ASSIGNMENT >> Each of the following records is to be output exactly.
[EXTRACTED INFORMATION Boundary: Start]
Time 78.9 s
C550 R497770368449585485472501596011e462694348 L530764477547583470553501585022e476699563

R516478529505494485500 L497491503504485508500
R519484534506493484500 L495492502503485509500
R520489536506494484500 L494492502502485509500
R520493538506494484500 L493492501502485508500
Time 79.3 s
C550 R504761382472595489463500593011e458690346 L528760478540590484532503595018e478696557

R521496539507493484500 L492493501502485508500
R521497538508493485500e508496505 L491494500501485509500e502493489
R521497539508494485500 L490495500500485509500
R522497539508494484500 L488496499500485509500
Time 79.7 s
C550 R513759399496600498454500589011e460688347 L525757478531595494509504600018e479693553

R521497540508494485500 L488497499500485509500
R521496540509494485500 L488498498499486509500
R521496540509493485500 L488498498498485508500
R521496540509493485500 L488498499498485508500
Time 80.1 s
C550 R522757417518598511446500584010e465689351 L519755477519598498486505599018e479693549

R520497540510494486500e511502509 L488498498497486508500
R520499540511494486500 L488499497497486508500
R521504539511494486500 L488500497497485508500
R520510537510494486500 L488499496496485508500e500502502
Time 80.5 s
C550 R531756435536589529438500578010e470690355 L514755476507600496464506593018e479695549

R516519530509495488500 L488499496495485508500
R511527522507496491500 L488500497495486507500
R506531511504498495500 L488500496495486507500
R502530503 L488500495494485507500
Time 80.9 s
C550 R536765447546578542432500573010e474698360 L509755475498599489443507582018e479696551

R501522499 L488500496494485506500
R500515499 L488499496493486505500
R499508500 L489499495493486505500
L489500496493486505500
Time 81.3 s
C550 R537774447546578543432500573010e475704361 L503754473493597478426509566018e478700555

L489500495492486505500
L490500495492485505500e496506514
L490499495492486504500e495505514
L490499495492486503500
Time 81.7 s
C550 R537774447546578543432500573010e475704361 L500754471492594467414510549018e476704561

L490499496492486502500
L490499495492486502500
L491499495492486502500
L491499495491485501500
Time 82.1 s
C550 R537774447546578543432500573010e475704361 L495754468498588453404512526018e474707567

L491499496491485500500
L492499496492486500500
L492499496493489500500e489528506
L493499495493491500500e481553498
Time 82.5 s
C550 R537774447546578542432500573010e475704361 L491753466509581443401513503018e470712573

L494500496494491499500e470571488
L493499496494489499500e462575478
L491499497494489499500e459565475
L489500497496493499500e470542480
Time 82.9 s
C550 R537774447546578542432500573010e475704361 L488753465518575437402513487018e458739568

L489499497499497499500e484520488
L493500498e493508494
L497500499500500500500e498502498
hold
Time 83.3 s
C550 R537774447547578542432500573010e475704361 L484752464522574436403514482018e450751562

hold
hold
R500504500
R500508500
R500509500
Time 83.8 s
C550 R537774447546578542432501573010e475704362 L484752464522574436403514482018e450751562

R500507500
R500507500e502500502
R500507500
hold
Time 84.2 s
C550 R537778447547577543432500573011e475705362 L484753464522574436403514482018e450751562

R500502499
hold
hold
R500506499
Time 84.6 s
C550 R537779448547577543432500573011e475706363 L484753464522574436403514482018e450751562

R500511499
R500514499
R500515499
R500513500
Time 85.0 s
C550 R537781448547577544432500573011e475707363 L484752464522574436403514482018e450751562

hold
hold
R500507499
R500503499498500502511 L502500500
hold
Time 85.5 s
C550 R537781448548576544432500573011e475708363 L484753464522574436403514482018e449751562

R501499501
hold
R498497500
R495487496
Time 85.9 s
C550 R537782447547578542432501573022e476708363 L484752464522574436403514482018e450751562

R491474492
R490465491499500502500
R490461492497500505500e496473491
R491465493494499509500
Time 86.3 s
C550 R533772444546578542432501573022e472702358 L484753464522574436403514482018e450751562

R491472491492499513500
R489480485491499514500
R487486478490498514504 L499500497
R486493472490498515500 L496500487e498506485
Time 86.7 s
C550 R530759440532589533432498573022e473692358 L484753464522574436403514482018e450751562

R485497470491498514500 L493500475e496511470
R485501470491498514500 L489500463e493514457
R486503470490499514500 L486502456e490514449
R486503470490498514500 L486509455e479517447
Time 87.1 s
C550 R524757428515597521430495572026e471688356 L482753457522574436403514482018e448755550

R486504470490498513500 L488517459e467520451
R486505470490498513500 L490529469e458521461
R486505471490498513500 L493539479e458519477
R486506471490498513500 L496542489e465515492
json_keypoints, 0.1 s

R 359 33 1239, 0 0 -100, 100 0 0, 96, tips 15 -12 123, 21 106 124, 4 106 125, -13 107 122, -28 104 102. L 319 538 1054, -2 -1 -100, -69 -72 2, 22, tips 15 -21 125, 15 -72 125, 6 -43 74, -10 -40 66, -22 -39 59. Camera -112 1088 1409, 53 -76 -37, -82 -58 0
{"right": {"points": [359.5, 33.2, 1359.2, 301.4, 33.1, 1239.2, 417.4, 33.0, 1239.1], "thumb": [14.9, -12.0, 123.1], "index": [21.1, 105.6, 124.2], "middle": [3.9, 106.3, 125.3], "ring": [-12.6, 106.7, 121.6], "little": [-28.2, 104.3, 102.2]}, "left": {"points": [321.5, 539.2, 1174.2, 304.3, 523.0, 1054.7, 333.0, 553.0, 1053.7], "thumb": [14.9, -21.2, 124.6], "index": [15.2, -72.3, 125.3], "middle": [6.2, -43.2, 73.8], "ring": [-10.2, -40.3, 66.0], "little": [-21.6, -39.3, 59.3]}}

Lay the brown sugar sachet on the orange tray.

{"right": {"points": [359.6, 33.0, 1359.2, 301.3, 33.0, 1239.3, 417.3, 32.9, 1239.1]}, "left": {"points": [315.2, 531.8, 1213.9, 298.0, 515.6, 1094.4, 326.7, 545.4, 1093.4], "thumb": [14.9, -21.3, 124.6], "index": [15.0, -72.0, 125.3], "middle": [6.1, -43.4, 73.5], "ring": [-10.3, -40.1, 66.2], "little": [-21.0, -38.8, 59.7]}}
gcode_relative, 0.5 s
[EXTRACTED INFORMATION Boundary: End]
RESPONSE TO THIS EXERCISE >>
Time 78.9 s
C550 R497770368449585485472501596011e462694348 L530764477547583470553501585022e476699563

R516478529505494485500 L497491503504485508500
R519484534506493484500 L495492502503485509500
R520489536506494484500 L494492502502485509500
R520493538506494484500 L493492501502485508500
Time 79.3 s
C550 R504761382472595489463500593011e458690346 L528760478540590484532503595018e478696557

R521496539507493484500 L492493501502485508500
R521497538508493485500e508496505 L491494500501485509500e502493489
R521497539508494485500 L490495500500485509500
R522497539508494484500 L488496499500485509500
Time 79.7 s
C550 R513759399496600498454500589011e460688347 L525757478531595494509504600018e479693553

R521497540508494485500 L488497499500485509500
R521496540509494485500 L488498498499486509500
R521496540509493485500 L488498498498485508500
R521496540509493485500 L488498499498485508500
Time 80.1 s
C550 R522757417518598511446500584010e465689351 L519755477519598498486505599018e479693549

R520497540510494486500e511502509 L488498498497486508500
R520499540511494486500 L488499497497486508500
R521504539511494486500 L488500497497485508500
R520510537510494486500 L488499496496485508500e500502502
Time 80.5 s
C550 R531756435536589529438500578010e470690355 L514755476507600496464506593018e479695549

R516519530509495488500 L488499496495485508500
R511527522507496491500 L488500497495486507500
R506531511504498495500 L488500496495486507500
R502530503 L488500495494485507500
Time 80.9 s
C550 R536765447546578542432500573010e474698360 L509755475498599489443507582018e479696551

R501522499 L488500496494485506500
R500515499 L488499496493486505500
R499508500 L489499495493486505500
L489500496493486505500
Time 81.3 s
C550 R537774447546578543432500573010e475704361 L503754473493597478426509566018e478700555

L489500495492486505500
L490500495492485505500e496506514
L490499495492486504500e495505514
L490499495492486503500
Time 81.7 s
C550 R537774447546578543432500573010e475704361 L500754471492594467414510549018e476704561

L490499496492486502500
L490499495492486502500
L491499495492486502500
L491499495491485501500
Time 82.1 s
C550 R537774447546578543432500573010e475704361 L495754468498588453404512526018e474707567

L491499496491485500500
L492499496492486500500
L492499496493489500500e489528506
L493499495493491500500e481553498
Time 82.5 s
C550 R537774447546578542432500573010e475704361 L491753466509581443401513503018e470712573

L494500496494491499500e470571488
L493499496494489499500e462575478
L491499497494489499500e459565475
L489500497496493499500e470542480
Time 82.9 s
C550 R537774447546578542432500573010e475704361 L488753465518575437402513487018e458739568

L489499497499497499500e484520488
L493500498e493508494
L497500499500500500500e498502498
hold
Time 83.3 s
C550 R537774447547578542432500573010e475704361 L484752464522574436403514482018e450751562

hold
hold
R500504500
R500508500
R500509500
Time 83.8 s
C550 R537774447546578542432501573010e475704362 L484752464522574436403514482018e450751562

R500507500
R500507500e502500502
R500507500
hold
Time 84.2 s
C550 R537778447547577543432500573011e475705362 L484753464522574436403514482018e450751562

R500502499
hold
hold
R500506499
Time 84.6 s
C550 R537779448547577543432500573011e475706363 L484753464522574436403514482018e450751562

R500511499
R500514499
R500515499
R500513500
Time 85.0 s
C550 R537781448547577544432500573011e475707363 L484752464522574436403514482018e450751562

hold
hold
R500507499
R500503499498500502511 L502500500
hold
Time 85.5 s
C550 R537781448548576544432500573011e475708363 L484753464522574436403514482018e449751562

R501499501
hold
R498497500
R495487496
Time 85.9 s
C550 R537782447547578542432501573022e476708363 L484752464522574436403514482018e450751562

R491474492
R490465491499500502500
R490461492497500505500e496473491
R491465493494499509500
Time 86.3 s
C550 R533772444546578542432501573022e472702358 L484753464522574436403514482018e450751562

R491472491492499513500
R489480485491499514500
R487486478490498514504 L499500497
R486493472490498515500 L496500487e498506485
Time 86.7 s
C550 R530759440532589533432498573022e473692358 L484753464522574436403514482018e450751562

R485497470491498514500 L493500475e496511470
R485501470491498514500 L489500463e493514457
R486503470490499514500 L486502456e490514449
R486503470490498514500 L486509455e479517447
Time 87.1 s
C550 R524757428515597521430495572026e471688356 L482753457522574436403514482018e448755550

R486504470490498513500 L488517459e467520451
R486505470490498513500 L490529469e458521461
R486505471490498513500 L493539479e458519477
R486506471490498513500 L496542489e465515492
json_keypoints, 0.1 s

R 359 33 1239, 0 0 -100, 100 0 0, 96, tips 15 -12 123, 21 106 124, 4 106 125, -13 107 122, -28 104 102. L 319 538 1054, -2 -1 -100, -69 -72 2, 22, tips 15 -21 125, 15 -72 125, 6 -43 74, -10 -40 66, -22 -39 59. Camera -112 1088 1409, 53 -76 -37, -82 -58 0
{"right": {"points": [359.5, 33.2, 1359.2, 301.4, 33.1, 1239.2, 417.4, 33.0, 1239.1], "thumb": [14.9, -12.0, 123.1], "index": [21.1, 105.6, 124.2], "middle": [3.9, 106.3, 125.3], "ring": [-12.6, 106.7, 121.6], "little": [-28.2, 104.3, 102.2]}, "left": {"points": [321.5, 539.2, 1174.2, 304.3, 523.0, 1054.7, 333.0, 553.0, 1053.7], "thumb": [14.9, -21.2, 124.6], "index": [15.2, -72.3, 125.3], "middle": [6.2, -43.2, 73.8], "ring": [-10.2, -40.3, 66.0], "little": [-21.6, -39.3, 59.3]}}

Lay the brown sugar sachet on the orange tray.

{"right": {"points": [359.6, 33.0, 1359.2, 301.3, 33.0, 1239.3, 417.3, 32.9, 1239.1]}, "left": {"points": [315.2, 531.8, 1213.9, 298.0, 515.6, 1094.4, 326.7, 545.4, 1093.4], "thumb": [14.9, -21.3, 124.6], "index": [15.0, -72.0, 125.3], "middle": [6.1, -43.4, 73.5], "ring": [-10.3, -40.1, 66.2], "little": [-21.0, -38.8, 59.7]}}
gcode_relative, 0.5 s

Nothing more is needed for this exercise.